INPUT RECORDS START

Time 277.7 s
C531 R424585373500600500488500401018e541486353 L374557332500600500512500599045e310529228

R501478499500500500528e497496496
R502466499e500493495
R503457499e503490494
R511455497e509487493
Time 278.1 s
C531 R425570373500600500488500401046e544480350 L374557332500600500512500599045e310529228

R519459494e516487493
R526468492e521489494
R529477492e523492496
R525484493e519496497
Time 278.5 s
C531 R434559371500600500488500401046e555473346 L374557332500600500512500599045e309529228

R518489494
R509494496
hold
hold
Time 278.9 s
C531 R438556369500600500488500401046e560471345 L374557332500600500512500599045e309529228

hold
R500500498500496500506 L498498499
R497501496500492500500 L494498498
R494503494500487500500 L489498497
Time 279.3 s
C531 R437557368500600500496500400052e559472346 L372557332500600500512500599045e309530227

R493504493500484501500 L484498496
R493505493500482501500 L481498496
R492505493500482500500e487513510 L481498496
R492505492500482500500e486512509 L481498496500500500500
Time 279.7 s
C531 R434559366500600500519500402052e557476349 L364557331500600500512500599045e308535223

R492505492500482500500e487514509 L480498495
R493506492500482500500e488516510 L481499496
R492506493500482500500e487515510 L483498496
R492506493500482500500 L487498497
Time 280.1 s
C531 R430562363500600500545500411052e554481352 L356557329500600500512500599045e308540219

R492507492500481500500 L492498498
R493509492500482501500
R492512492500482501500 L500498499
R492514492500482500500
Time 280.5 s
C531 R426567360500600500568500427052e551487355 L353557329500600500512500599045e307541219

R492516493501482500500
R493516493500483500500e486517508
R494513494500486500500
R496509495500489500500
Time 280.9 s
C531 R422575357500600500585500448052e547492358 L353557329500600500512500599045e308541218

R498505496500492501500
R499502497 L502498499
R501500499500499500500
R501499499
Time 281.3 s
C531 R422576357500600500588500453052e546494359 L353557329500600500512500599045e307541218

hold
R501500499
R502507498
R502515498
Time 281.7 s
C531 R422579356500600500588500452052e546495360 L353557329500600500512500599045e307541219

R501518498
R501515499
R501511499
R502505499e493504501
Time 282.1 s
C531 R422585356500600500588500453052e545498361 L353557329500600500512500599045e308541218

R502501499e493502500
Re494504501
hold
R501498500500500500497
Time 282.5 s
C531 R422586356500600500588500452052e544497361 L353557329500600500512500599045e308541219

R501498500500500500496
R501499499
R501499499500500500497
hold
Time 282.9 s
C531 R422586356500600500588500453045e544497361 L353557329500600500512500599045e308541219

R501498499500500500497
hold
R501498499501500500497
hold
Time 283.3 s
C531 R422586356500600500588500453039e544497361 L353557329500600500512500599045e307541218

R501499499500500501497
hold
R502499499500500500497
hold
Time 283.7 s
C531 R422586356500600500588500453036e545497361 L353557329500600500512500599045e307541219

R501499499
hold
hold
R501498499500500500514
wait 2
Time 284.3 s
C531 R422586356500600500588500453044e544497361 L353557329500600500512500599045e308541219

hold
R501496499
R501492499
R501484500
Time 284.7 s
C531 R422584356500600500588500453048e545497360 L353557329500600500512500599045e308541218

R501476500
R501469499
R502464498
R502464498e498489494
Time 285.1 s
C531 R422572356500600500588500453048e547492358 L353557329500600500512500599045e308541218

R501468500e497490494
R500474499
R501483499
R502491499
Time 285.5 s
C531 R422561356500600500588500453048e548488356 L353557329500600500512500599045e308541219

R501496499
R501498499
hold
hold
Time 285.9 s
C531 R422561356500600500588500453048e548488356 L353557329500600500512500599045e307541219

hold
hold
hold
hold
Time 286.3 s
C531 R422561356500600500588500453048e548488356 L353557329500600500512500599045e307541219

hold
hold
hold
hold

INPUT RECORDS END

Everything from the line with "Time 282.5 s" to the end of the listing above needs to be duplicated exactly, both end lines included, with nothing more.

Time 282.5 s
C531 R422586356500600500588500452052e544497361 L353557329500600500512500599045e308541219

R501498500500500500496
R501499499
R501499499500500500497
hold
Time 282.9 s
C531 R422586356500600500588500453045e544497361 L353557329500600500512500599045e308541219

R501498499500500500497
hold
R501498499501500500497
hold
Time 283.3 s
C531 R422586356500600500588500453039e544497361 L353557329500600500512500599045e307541218

R501499499500500501497
hold
R502499499500500500497
hold
Time 283.7 s
C531 R422586356500600500588500453036e545497361 L353557329500600500512500599045e307541219

R501499499
hold
hold
R501498499500500500514
wait 2
Time 284.3 s
C531 R422586356500600500588500453044e544497361 L353557329500600500512500599045e308541219

hold
R501496499
R501492499
R501484500
Time 284.7 s
C531 R422584356500600500588500453048e545497360 L353557329500600500512500599045e308541218

R501476500
R501469499
R502464498
R502464498e498489494
Time 285.1 s
C531 R422572356500600500588500453048e547492358 L353557329500600500512500599045e308541218

R501468500e497490494
R500474499
R501483499
R502491499
Time 285.5 s
C531 R422561356500600500588500453048e548488356 L353557329500600500512500599045e308541219

R501496499
R501498499
hold
hold
Time 285.9 s
C531 R422561356500600500588500453048e548488356 L353557329500600500512500599045e307541219

hold
hold
hold
hold
Time 286.3 s
C531 R422561356500600500588500453048e548488356 L353557329500600500512500599045e307541219

hold
hold
hold
hold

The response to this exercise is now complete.